I dissent in belief that no laws exist placing this expense as a financial burden on Laramie County. I write to stress a decisional requirement of the legislature, whether by action or inaction, which may determine that a fundamental responsibility of law enforcement should be charged to county government. Uneven prosecution mandated by overwhelmed financial burdens may be the inevitable result in some counties. The criminal justice system in well-funded Campbell County is far different in both capacity and function than compared to Niobrara County, and for that matter, Laramie County, with its low as*1391sessed valuation to population ratio.2
The short sad life and untimely death of Christopher Hobson followed by criminal conviction of his mother, Mindi Hobson Longfellow, emotionally and moralistically illustrates an excellence of prosecution, diligence and expertise in defense as a proper constituent of the delivery of justice. Longfellow v. State, 803 P.2d 848 (Wyo.1990) The continued high level of effectiveness of the criminal justice processes will require adequate funding, and one that I perceive to be, directly or indirectly, a responsibility of our entire state. However, the case of Longfellow is history. What will happen in other areas of the state or again in Laramie County during the next biennium and thereafter is the real question now presented by this appeal involving apportionment and allocation of responsibilities for the necessary support to provide an efficiently operating justice delivery system.
Whatever pathway the legislature may choose, action or inaction, the responsibility for adequate funding remains as one of that body’s fundamental responsibilities. I believe we now reverse one step the legislature has already taken, but inevitably the big decision will remain for action in the Capitol.
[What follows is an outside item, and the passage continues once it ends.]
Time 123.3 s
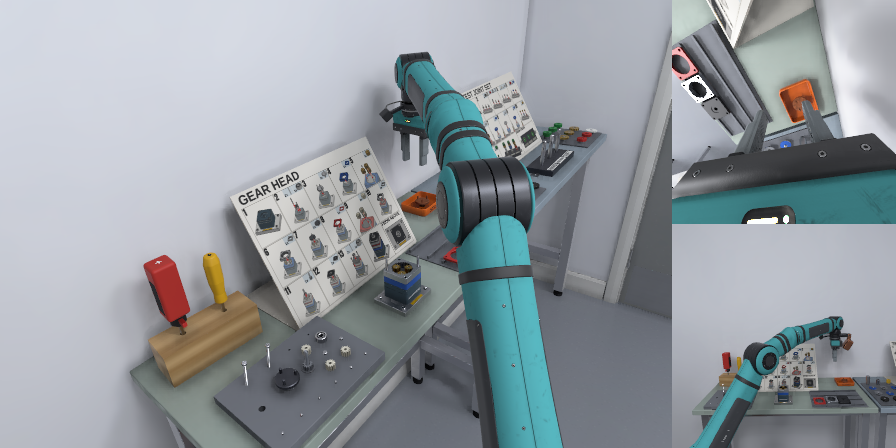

One way or another, the critical budgeting decision will be to provide an effective justice delivery system and that obligation will remain. At present, by ignoring the change found in agency history and disregarding the deletion in statute we “amend the statutory scheme from the bench.”
Consequently, with improvidence in statutory interpretation exhibited and a judicially provided step backwards for adequacy of justice system funding then provided, I respectfully dissent.
. There is no secret why many complex prosecutions today are venued only in federal courts. The federal government is willing to provide money for investigation, staff, costs and expenses to do a quality prosecution that state governments, to a significant extent, cannot or do not provide. Federalism comes to mean the federal government where state government starves justice delivery system agencies’ non-competitiveness in a modern world of complex and expensive criminal trial characteristics.
. It is recognized that the cost funding problem for criminal proceedings has received recent legislative attention, but a firm decision by enacted statute has not been achieved.
I would agree with appellee in its excellent historical analysis of the origin and development of the office of public defender in statement:
Statutes must be construed with a sensitivity to the historical setting surrounding their enactment, the public policy of the state, and other prior and contemporaneous facts and circumstances. State ex rel. Motor Vehicle Division v. Holtz, 674 P.2d 732, 736 (Wyo.1983).
* if * * * *
* * * Statutes must be read in light of the discerned purposes of the legislative act of which they are a part and those acts relating to the same general subject. Mauler v. Titus, 697 P.2d 303, 307-08 (Wyo.1985).